The findings of the present investigation can be explained by either the absence of CHX effects or acid etching, which destroyed the damaged surface enamel and left an untouched foundation for adhesion. Contradictory results have been reported by certain research, including a reduction in the interfacial adhesion of the Transbond composite once various CHX formulations were placed in vitro as a coating over a scratched enamel surface and precisely before bonding of an orthodontic bracket. Strength and durability levels were discovered to be insufficient for clinical use [13-21]. These investigations, however, used various CHX forms, bracket types, and bonding techniques on a scratched enamel, as well as various methodological approaches, which may account for the discrepancy in the results. The strength of this study was its in vivo nature. Most of the previous studies were conducted in in vitro settings.

The study limitations include incorporating a CHX mouth rinse may be helpful in reducing bacterial biofilm, but there have been reports of a number of negative side effects, along with a bitter aftertaste, an elevation in calculus buildup, and brown staining of the teeth as well as the tongue [32]. Before using CHX mouthwash in routine clinical practice, additional randomized controlled trials are required to assess the effects of continued usage of CHX on shear strength properties, color durability of polycarbonate orthodontic brackets, and possible negative reactions completely warranted.

Conclusions

The results of this investigation allow us to draw the conclusion that the shear bond properties of polycarbonate orthodontic brackets are unaffected when treated with 0.12% CHX preceding the binding.

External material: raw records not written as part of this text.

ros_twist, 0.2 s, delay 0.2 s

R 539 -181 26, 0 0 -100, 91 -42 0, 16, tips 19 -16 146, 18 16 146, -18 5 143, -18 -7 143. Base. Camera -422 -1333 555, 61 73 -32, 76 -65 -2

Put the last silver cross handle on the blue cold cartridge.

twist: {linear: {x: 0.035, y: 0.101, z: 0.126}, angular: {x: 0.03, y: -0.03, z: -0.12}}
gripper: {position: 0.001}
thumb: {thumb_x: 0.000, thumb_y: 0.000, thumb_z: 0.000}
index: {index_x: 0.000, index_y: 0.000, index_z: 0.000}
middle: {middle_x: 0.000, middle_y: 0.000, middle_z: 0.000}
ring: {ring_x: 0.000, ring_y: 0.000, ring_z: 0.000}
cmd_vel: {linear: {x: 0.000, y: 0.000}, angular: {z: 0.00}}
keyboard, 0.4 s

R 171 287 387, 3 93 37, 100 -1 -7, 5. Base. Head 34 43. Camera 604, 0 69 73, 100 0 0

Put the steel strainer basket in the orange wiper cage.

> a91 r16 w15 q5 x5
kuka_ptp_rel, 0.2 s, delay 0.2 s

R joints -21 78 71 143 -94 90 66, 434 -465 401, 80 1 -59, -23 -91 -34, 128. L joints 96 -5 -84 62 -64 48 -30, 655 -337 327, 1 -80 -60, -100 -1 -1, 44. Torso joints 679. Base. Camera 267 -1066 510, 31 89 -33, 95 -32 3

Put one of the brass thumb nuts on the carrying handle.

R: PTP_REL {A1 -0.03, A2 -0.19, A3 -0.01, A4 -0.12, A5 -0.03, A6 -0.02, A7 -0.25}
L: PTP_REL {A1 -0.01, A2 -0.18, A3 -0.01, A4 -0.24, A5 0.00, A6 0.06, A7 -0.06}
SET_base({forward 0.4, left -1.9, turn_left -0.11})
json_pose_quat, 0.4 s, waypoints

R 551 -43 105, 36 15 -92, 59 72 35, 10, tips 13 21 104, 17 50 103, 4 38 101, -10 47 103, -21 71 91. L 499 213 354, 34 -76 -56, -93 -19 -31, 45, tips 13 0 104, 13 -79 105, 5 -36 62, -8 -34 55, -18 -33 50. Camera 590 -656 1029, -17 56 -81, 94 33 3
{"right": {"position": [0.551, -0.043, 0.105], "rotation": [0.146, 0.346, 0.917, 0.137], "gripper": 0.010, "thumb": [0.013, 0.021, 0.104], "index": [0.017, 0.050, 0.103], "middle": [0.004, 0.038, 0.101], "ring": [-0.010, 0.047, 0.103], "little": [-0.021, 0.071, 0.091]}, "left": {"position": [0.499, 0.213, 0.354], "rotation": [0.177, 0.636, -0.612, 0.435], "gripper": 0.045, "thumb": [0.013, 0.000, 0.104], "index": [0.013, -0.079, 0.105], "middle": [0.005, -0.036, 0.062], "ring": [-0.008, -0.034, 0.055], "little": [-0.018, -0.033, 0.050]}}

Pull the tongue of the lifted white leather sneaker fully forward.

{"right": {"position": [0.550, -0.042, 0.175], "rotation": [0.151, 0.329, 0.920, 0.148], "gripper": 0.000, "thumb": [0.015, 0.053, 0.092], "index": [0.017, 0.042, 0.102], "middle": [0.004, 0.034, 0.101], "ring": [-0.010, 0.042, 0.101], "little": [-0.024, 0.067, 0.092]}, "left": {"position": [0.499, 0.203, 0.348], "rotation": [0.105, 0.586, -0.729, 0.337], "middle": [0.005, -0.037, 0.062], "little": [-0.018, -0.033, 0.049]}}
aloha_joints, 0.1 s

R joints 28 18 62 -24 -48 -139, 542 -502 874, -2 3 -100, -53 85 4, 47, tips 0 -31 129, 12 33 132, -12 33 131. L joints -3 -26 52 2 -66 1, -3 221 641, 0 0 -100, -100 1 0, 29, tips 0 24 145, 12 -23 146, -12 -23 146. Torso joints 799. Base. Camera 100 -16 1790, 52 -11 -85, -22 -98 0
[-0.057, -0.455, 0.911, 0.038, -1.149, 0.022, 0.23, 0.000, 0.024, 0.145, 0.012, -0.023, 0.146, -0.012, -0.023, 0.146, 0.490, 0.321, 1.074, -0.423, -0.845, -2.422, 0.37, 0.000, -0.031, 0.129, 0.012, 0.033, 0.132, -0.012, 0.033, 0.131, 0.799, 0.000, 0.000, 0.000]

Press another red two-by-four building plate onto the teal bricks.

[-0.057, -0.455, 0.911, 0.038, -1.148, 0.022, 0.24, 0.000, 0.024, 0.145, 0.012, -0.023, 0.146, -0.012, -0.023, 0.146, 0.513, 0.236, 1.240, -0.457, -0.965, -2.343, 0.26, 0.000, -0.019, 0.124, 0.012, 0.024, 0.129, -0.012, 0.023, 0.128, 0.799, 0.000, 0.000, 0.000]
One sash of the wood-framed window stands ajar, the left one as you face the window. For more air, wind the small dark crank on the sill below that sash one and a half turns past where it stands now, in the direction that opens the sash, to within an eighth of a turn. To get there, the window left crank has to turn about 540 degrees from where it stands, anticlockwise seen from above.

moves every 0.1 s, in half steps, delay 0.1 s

The clinically meaningful adhesion strength was likewise attained by the polycarbonate orthodontic brackets.

The authors have declared that no competing interests exist.

Human Ethics

Consent was obtained or waived by all participants in this study. Maharana Pratap Dental College issued approval IEC/2017/23

Animal Ethics

Animal subjects: All authors have confirmed that this study did not involve animal subjects or tissue.